In the previous episode, you saw how we trained a model and tagged the model if it passed certain tests to indicate that it was ready for downstream processes. In this lesson, we show you how you can retrieve this model outside of flows with the client API. At the end of this lesson, you will know how to retrieve your flow results for analysis in a notebook or Python script.
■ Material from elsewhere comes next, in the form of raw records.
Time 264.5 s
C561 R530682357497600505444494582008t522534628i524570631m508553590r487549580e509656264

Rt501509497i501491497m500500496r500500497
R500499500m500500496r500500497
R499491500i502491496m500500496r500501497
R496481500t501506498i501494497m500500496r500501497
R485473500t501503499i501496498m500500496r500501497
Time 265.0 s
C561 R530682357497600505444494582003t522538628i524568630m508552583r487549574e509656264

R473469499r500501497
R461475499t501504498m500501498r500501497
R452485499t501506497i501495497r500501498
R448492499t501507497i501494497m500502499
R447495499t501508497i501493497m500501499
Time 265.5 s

1Use the Client API to Fetch the Latest Run

In addition to manipulating tags as seen in the previous lesson, the Metaflow client API allows you to access data from past runs. For example, this is how you can retrieve a model tagged as a deployment candidate outside of a flow:

from metaflow import Flow

def get_latest_successful_run(flow_nm, tag):
"Gets the latest successful run for a flow with a specific tag."
for r in Flow(flow_nm).runs(tag):
if r.successful: return r

The above code allows you to retrieve runs for flows matching flow_nm and filter them according to whether or not they are tagged. Finally, we check if the run is successful with the successful property.

2Load the Model

After retrieving the model's data with the client API, we can load the model like this:

from model import NbowModel

run = get_latest_successful_run('NLPFlow', 'deployment_candidate')
model = NbowModel.from_dict(run.data.model_dict)
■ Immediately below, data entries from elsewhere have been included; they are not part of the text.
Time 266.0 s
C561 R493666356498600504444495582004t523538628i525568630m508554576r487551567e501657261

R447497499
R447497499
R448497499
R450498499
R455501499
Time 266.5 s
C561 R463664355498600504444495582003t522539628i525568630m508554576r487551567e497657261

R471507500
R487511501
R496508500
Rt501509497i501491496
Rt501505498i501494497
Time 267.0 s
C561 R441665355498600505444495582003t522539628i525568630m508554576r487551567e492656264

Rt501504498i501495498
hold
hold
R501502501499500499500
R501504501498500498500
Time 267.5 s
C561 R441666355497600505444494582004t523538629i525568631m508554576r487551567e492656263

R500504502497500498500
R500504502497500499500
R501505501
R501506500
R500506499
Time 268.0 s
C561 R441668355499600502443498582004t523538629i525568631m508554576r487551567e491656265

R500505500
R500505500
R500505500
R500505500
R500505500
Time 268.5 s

3Make Predictions with the Model

Now that we have retrieved the model using the tag we can use it to make predictions:

import pandas as pd

predict_df = pd.read_parquet('predict.parquet')
preds = model.predict(predict_df['review'])
preds
    2023-03-31 17:41:26.790229: W tensorflow/core/platform/profile_utils/cpu_utils.cc:128] Failed to get CPU frequency: 0 Hz





array([[0.9973424 ],
[0.98123443],
[0.99737483],
...,
[0.9996966 ],
[0.9987401 ],
[0.4805344 ]], dtype=float32)

4Save Predictions

You can write these predictions to a parquet file like so:

import pyarrow as pa
pa_tbl = pa.table({"data": preds.squeeze()})
pa.parquet.write_table(pa_tbl, "sentiment_predictions.parquet")

In this episode, you saw how to use the results of a completed flow run, in this case accessing a trained model to make predictions on new data. In the next lesson, you will see how to access the model from a different flow.